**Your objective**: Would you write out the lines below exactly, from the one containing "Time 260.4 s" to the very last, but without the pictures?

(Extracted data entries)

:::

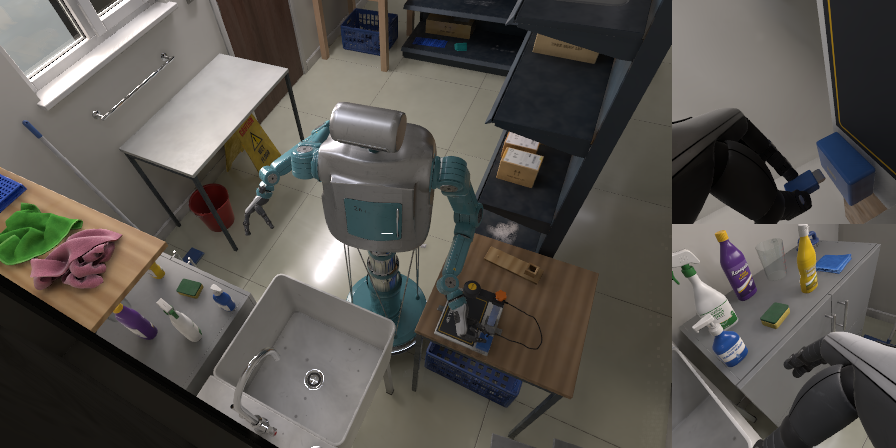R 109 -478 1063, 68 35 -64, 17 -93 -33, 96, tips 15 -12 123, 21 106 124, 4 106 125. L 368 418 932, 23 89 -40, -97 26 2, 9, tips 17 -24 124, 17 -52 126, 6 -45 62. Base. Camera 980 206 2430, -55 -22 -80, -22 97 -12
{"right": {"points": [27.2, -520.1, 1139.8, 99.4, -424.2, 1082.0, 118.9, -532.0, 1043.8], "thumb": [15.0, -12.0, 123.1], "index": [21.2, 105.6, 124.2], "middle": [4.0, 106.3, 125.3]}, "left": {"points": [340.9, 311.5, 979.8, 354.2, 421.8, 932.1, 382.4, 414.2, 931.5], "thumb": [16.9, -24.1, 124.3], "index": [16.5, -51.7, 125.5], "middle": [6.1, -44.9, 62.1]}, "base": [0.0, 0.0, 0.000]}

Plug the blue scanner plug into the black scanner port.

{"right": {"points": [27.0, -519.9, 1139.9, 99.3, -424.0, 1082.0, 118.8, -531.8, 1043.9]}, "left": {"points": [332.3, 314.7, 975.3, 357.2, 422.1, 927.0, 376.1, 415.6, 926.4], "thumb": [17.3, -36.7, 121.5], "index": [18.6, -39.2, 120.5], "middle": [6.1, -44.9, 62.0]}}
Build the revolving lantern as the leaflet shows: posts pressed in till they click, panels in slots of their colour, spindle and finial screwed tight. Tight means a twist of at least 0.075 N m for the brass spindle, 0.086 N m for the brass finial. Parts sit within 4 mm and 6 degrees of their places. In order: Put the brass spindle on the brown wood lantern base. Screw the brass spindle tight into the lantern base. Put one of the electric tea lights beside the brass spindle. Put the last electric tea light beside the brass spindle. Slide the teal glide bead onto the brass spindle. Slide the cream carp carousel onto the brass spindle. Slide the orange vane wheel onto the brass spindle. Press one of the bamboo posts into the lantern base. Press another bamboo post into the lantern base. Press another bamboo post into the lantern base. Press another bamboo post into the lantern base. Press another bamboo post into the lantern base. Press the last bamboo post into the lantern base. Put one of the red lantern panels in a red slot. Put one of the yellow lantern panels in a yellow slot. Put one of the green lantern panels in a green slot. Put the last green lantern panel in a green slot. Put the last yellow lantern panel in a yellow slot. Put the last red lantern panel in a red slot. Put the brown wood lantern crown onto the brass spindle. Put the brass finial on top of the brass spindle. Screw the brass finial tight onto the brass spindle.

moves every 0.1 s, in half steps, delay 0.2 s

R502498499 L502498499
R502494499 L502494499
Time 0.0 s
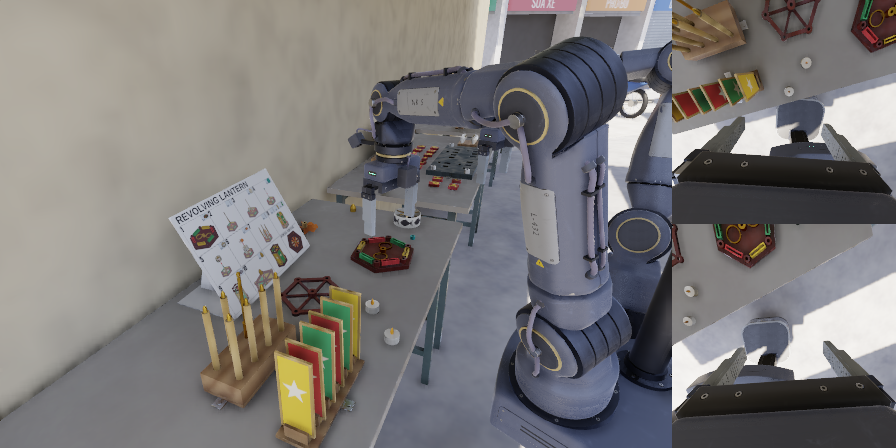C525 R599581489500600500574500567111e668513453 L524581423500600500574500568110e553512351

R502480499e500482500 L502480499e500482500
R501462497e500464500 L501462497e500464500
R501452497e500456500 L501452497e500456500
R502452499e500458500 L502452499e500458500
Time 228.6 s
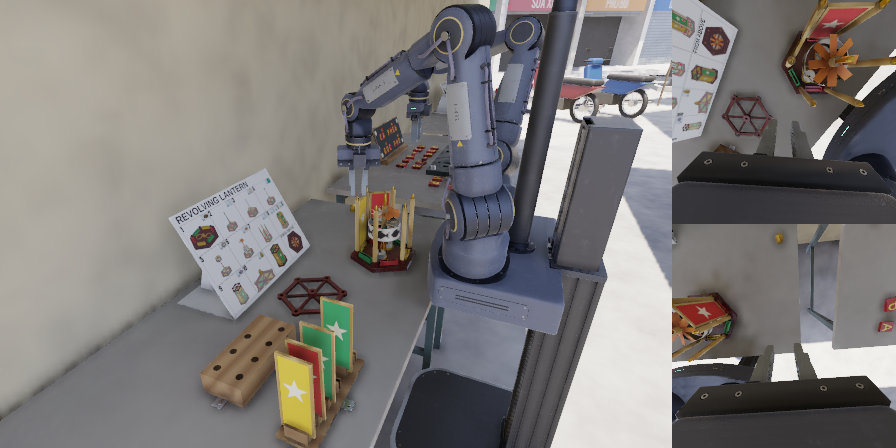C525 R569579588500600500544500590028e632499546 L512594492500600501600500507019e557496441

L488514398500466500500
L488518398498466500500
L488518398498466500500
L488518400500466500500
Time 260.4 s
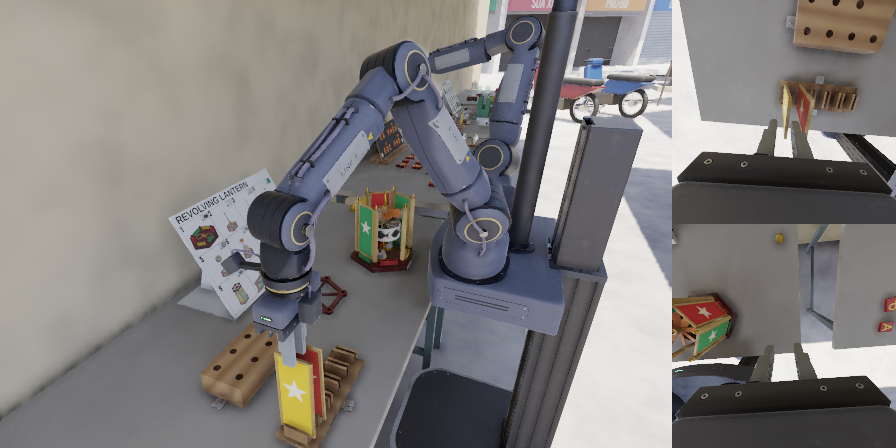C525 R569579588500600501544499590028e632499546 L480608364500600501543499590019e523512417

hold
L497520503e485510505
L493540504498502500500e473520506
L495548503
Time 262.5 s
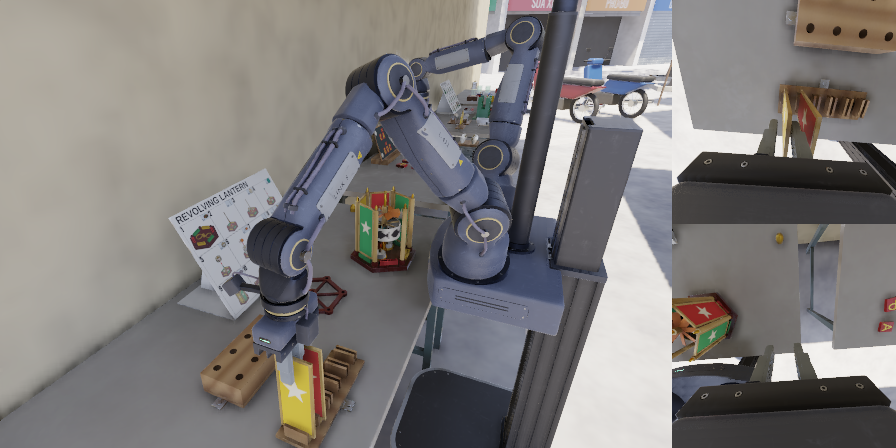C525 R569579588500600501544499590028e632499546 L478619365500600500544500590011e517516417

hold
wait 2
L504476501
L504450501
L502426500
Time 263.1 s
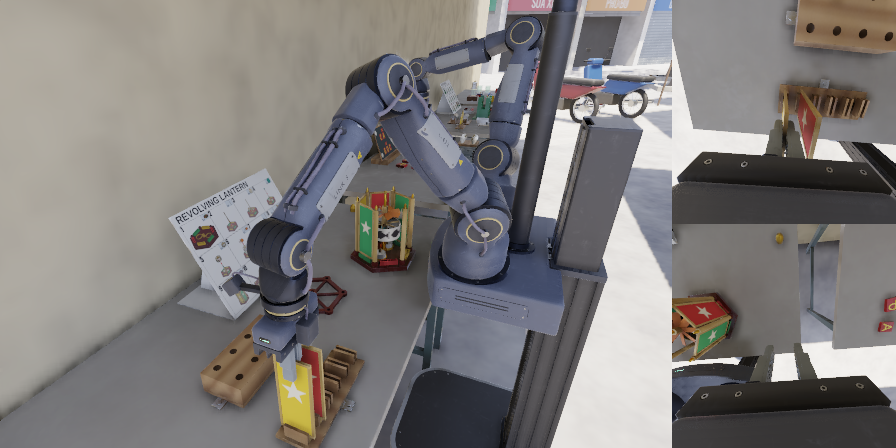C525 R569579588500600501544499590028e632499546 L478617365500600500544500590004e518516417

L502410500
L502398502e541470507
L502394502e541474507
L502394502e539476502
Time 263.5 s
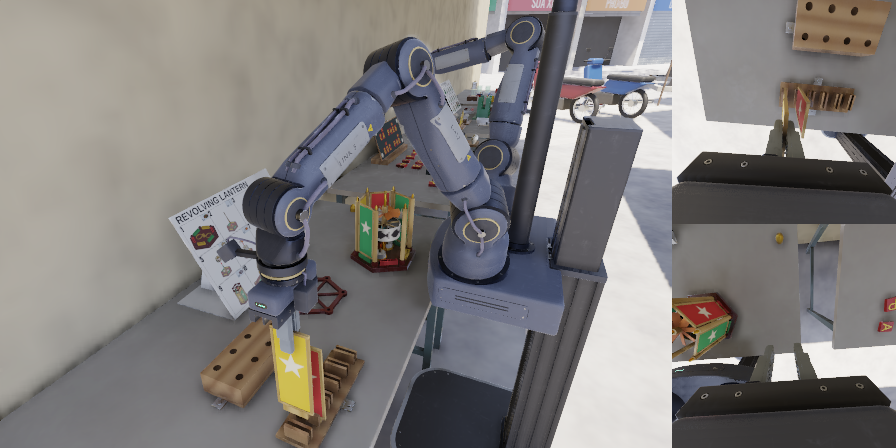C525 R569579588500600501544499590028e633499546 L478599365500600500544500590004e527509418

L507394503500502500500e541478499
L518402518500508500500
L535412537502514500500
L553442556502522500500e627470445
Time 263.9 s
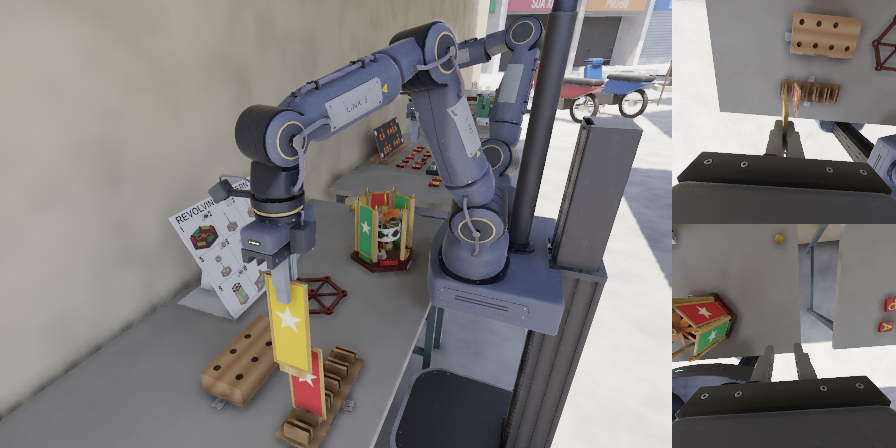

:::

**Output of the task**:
Time 260.4 s
C525 R569579588500600501544499590028e632499546 L480608364500600501543499590019e523512417

hold
L497520503e485510505
L493540504498502500500e473520506
L495548503
Time 262.5 s
C525 R569579588500600501544499590028e632499546 L478619365500600500544500590011e517516417

hold
wait 2
L504476501
L504450501
L502426500
Time 263.1 s
C525 R569579588500600501544499590028e632499546 L478617365500600500544500590004e518516417

L502410500
L502398502e541470507
L502394502e541474507
L502394502e539476502
Time 263.5 s
C525 R569579588500600501544499590028e633499546 L478599365500600500544500590004e527509418

L507394503500502500500e541478499
L518402518500508500500
L535412537502514500500
L553442556502522500500e627470445
Time 263.9 s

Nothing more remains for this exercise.